И почти без паузы приступил к допросу:
– Ваше имя, фамилия и возраст.
– Прекратите балаган, – не выдержав, вспылила я.
– Что вы сказали? – морщины на его лице расправились, а взгляд стал неуместно лукавым. – Балаган? Вам это кажется забавным? В таком случае, может быть, сразу сознаетесь во всем?
– В чем я, по-вашему, должна сознаться?
– А вы не знаете? – покачал он головой сокрушенно. – Как это мило.
Гномик снова захихикал.
– Мне бы хотелось, чтобы для начала вы предъявили мне обвинение. В противном случае – я не собираюсь отвечать ни на один ваш вопрос и требую немедленно меня освободить.
– Требуете? Это серьезно. Пожалуй, придется. А то еще рассердитесь, не дай Бог – что мне тогда прикажете делать?
Он закурил папиросу и стал доставать из стола какие-то бумаги. По одной, каждый раз поглядывая на меня с видом картежника, демонстрирующего партнеру сильную масть.
Завалив таким образом весь стол бумагами, он стряхнул пепел с папиросы в потемневшую от времени и никогда не чищенную медную пепельницу и произнес голосом судьбы:
– Вы обвиняетесь в убийстве.
– Вот как? – сделала я веселое лицо при этой, мягко говоря, отвратительной игре. – И кого же я по вашему мнению убила?
– Вы, Екатерина Алексеевна, – на этот раз он произнес мое имя, тщательно выговаривая каждую букву, но почему-то это прозвучало в его устах едва ли не как оскорбление, – обвиняетесь в убийстве собственного мужа, главного следователя полицейского управления, дворянина Павла Семеновича Синицына.
Я была слишком потрясена, чтобы хоть как-то отреагировать на его заявление. Поэтому только смотрела на него, не находя слов и не чувствуя ничего, кроме легкого головокружения.
ГЛАВА ЧЕТВЕРТАЯ
Не знаю, поверите ли вы мне, но в эту минуту больше всего на свете мне захотелось вернуться назад в камеру. До выхода из нее меня мучила неизвестность, и я искренне верила, что предпочту ей любую самую страшную определенность.
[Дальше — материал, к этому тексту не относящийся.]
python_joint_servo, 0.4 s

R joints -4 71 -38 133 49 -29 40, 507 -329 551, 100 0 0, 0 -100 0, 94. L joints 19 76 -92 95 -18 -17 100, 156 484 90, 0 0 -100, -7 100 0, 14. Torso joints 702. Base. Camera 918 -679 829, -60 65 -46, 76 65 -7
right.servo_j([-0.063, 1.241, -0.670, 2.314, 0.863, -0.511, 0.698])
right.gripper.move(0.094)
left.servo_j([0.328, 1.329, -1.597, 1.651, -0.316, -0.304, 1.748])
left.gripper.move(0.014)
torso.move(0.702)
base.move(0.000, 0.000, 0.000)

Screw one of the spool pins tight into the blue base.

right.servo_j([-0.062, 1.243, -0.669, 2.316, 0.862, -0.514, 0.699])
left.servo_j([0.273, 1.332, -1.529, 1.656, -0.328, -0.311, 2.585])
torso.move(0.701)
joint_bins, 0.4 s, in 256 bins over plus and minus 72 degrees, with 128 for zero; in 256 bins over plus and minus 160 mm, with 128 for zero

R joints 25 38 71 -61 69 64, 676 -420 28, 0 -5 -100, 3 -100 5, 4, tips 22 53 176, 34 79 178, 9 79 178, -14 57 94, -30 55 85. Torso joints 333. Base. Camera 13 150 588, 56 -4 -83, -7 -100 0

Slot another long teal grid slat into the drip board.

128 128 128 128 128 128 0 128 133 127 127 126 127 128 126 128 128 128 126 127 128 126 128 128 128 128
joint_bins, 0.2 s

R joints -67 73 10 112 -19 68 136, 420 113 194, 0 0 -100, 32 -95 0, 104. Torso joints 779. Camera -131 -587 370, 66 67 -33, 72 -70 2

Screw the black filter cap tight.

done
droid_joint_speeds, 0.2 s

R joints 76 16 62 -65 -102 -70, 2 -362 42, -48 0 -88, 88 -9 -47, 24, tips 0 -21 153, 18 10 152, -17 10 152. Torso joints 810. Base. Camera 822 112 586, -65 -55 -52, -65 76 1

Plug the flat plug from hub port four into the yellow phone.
Но эта определенность оказалась настолько чудовищной, что не шла ни в какое сравнение с моими ночными страданиями. Предъявленное мне обвинение переносило меня в какое-то новое непознанное пространство, жизнь в котором строится на принципах лжи и абсурда. И моя душа содрогнулась от первого с ней соприкосновения и попыталась вернуться вспять.